BRC CEO Helen Dickinson commented: “Footfall saw strong growth this month as employees made more trips into the office and international tourism improved, compared with last year when some Covid restrictions were in place.

“Growth was most pronounced in high streets and shopping centres as many shoppers sought out a bargain in the January sales. Meanwhile, retail parks faltered as the cost of living crisis put many shoppers off buying big-ticket home products often located there.

“Retailers will welcome this recovery, and despite the cost of living squeeze, footfall has continued towards its pre-pandemic levels. The challenge for retailers will be to convert this extra footfall into sales, at a time when many consumers are reining in their discretionary spending. Government could capitalise on the growth in tourism by reintroducing VAT-free shopping to help entice even more international shoppers to the UK.”

Andy Sumpter, retail consultant EMEA for Sensormatic Solutions, added: “High street performance started off the year on a positive footing, with total UK footfall seeing a robust rise on 2021 levels. Shopper counts rallied despite the threat of disruption from ongoing rail strikes, cold snaps and shaky consumer confidence.

“While retailers will take heart from the demand signals that bricks-and-mortar remains shoppers’ channel of choice, footfall levels hover stubbornly just below pre-pandemic levels, even though January saw the highest recovery point in the past year.
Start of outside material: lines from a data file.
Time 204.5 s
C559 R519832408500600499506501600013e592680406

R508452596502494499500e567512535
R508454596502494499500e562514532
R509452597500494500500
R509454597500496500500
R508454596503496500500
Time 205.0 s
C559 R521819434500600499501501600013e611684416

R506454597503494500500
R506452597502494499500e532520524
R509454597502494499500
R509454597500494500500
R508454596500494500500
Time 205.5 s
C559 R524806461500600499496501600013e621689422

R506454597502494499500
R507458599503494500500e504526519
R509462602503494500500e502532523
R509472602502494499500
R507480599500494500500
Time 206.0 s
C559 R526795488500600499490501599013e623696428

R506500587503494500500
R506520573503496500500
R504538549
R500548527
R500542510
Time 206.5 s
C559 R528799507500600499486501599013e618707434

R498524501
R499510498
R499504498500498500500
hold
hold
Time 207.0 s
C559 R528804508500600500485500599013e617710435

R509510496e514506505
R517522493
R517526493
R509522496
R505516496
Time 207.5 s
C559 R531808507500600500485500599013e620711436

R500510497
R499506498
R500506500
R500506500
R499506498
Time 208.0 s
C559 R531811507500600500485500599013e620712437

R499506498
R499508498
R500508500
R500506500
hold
“With the economic outlook continuing to put inflationary pressures on consumers’ discretionary spend and, facing inflationary pressures of their own across their manufacturing, supply chain and labour costs, retailers will once again have to run even faster to stand still. This will put the emphasis squarely on doubling down on operational efficiencies, as well as focusing on core ranging that delivers value to price-sensitive shoppers.”

Morning update

On the markets this morning, the FTSE 100 has opened up fractionally at 7,827pts.

Risers include Nichols, up 5.9% to 1,045p, McBride, up 2.2% to 23p and B&M European Value Retail, up 2.1% to 486.9p.

Fallers include THG, down 4.3% to 59.3p, Fever-Tree, down 2.1% to 1,128.3p and Deliveroo, down 1.8% to 94p. 

Yesterday in the City

The FTSE 100 closed yesterday up 0.8% at 7,820.2pts after the Bank of England raised interest rates and suggested a 2023 recession would be shallower than first forecast.

Risers include Ocado, which jumped 11.3% to 734.8p, and Ocado’s retail partner Marks & Spencer, which was up 7.3% to 161.1p.

Other risers included THG, up 6.7% to 62p, Greencore, up 6.5% to 86.5p, Just Eat Takeaway.com, up 6.4% to 2,166p, Fever-Tree, up 5.8% to 1,152p and B&M European Value Retail, up 5.4% to 477.1p.

The day’s fallers included Nichols, down 4.7% to 986.5p, Hotel Chocolat, down 1.3% to 224p, Reckitt Benckiser, down 1.2% to 5,626p and Imperial Brands, down 0.8% to 2,034p.